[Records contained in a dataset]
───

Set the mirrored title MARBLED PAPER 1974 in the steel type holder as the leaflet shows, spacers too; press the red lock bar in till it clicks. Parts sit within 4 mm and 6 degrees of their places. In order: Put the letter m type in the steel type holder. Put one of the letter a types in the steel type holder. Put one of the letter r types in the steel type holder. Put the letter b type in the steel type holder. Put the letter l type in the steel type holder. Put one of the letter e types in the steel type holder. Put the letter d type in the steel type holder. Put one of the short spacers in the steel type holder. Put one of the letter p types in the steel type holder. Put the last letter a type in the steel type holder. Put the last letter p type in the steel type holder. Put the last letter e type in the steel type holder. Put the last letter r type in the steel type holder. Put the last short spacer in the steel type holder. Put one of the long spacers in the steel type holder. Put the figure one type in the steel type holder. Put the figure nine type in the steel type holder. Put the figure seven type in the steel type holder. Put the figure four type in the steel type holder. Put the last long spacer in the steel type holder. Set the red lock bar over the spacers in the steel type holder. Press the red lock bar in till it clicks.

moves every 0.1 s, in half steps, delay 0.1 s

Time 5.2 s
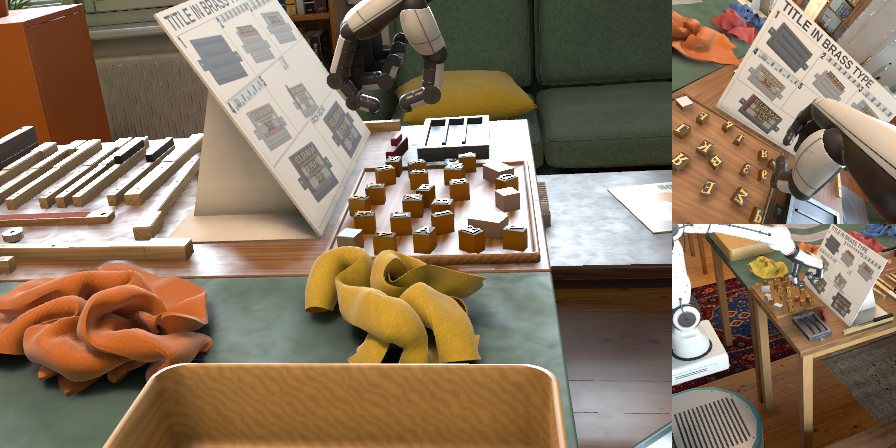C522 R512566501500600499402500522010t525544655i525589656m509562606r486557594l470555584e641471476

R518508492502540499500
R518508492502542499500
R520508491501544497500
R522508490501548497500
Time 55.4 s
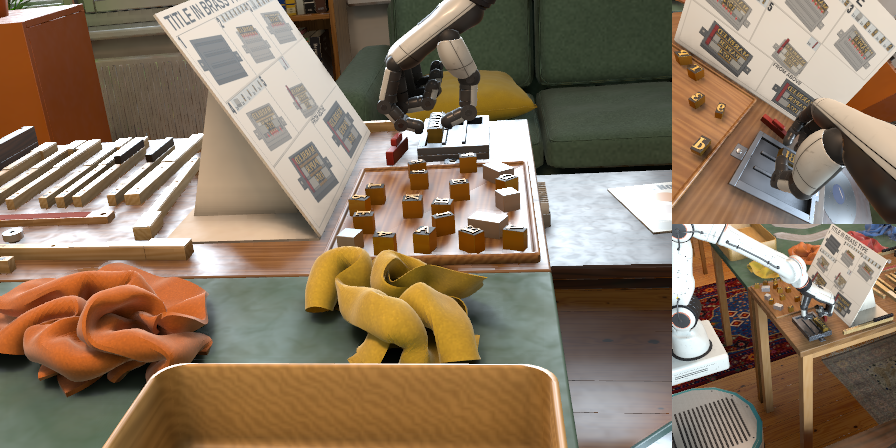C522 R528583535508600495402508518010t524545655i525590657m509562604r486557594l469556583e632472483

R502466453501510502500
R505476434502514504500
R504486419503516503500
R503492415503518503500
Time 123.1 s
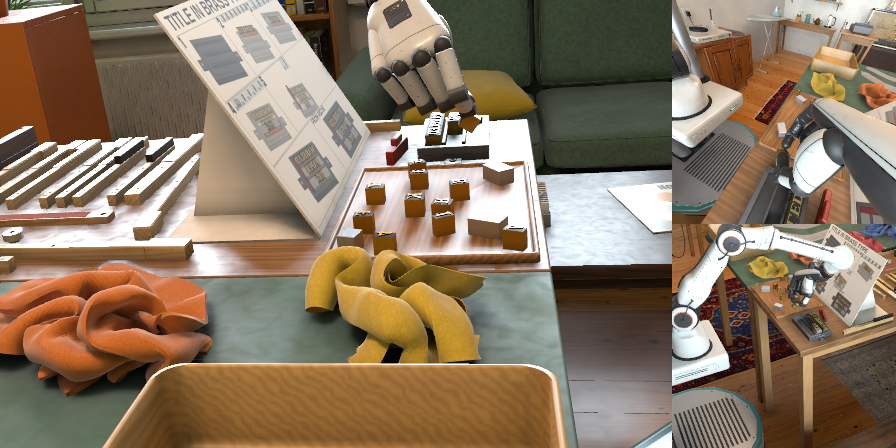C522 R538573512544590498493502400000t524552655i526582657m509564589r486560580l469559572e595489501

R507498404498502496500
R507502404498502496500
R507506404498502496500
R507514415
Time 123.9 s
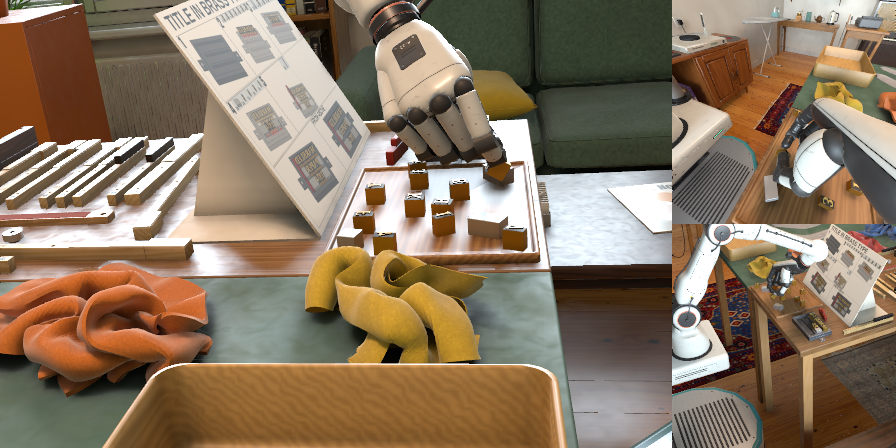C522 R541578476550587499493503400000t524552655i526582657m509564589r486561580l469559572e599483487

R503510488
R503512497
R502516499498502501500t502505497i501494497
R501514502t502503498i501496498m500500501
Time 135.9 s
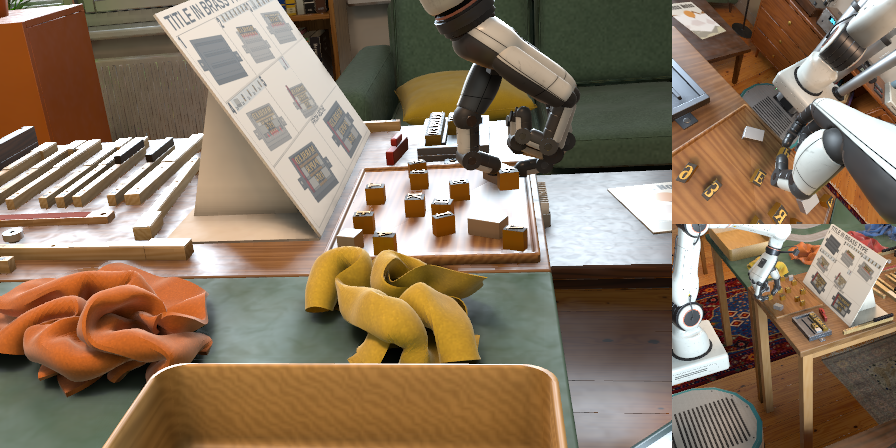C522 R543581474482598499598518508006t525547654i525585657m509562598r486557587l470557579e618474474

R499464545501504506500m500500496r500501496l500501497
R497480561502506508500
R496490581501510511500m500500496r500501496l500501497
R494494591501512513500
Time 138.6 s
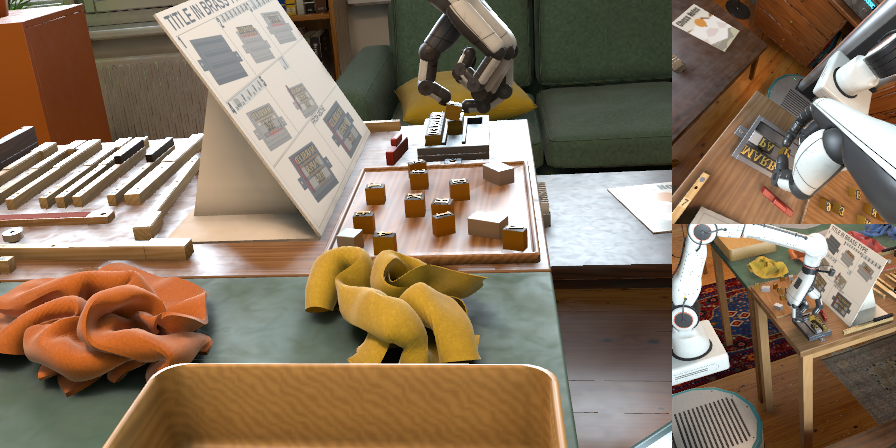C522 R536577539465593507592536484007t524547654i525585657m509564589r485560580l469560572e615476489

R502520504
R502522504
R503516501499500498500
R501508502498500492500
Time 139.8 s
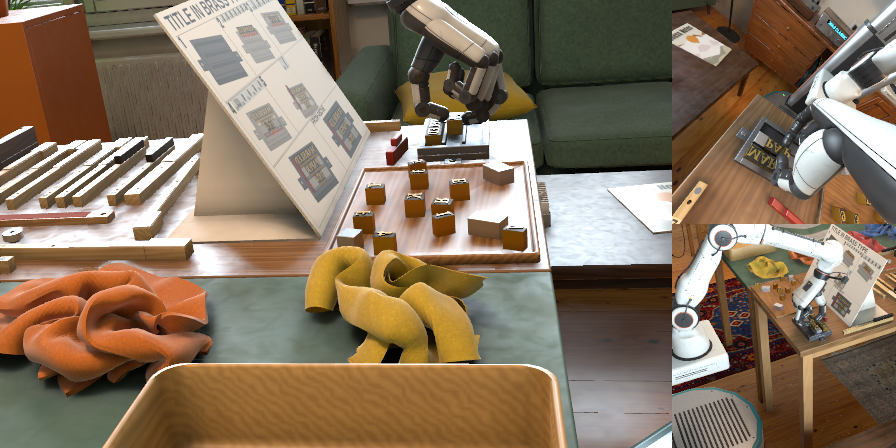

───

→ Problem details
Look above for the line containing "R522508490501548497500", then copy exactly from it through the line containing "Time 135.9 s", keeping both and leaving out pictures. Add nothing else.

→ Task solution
R522508490501548497500
Time 55.4 s
C522 R528583535508600495402508518010t524545655i525590657m509562604r486557594l469556583e632472483

R502466453501510502500
R505476434502514504500
R504486419503516503500
R503492415503518503500
Time 123.1 s
C522 R538573512544590498493502400000t524552655i526582657m509564589r486560580l469559572e595489501

R507498404498502496500
R507502404498502496500
R507506404498502496500
R507514415
Time 123.9 s
C522 R541578476550587499493503400000t524552655i526582657m509564589r486561580l469559572e599483487

R503510488
R503512497
R502516499498502501500t502505497i501494497
R501514502t502503498i501496498m500500501
Time 135.9 s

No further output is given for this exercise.